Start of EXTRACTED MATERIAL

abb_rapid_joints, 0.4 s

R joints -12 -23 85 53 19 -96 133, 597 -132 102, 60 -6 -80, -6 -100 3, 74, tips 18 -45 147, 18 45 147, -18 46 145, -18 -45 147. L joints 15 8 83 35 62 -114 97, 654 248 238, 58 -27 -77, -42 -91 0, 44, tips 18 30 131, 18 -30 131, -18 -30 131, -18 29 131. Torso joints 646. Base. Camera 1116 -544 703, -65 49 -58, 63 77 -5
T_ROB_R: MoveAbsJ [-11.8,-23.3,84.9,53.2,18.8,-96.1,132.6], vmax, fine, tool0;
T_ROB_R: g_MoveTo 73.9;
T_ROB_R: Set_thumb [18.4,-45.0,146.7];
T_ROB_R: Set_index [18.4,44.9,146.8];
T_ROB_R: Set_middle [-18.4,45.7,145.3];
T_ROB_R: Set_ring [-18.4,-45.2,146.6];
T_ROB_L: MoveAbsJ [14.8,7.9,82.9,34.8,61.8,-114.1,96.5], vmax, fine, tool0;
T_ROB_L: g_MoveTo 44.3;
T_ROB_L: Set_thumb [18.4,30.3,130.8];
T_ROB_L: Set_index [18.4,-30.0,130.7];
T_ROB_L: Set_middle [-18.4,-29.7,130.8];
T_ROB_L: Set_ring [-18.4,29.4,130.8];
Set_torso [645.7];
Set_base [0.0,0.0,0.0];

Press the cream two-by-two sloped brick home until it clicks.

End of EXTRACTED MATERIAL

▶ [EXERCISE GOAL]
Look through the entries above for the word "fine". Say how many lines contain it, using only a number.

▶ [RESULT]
2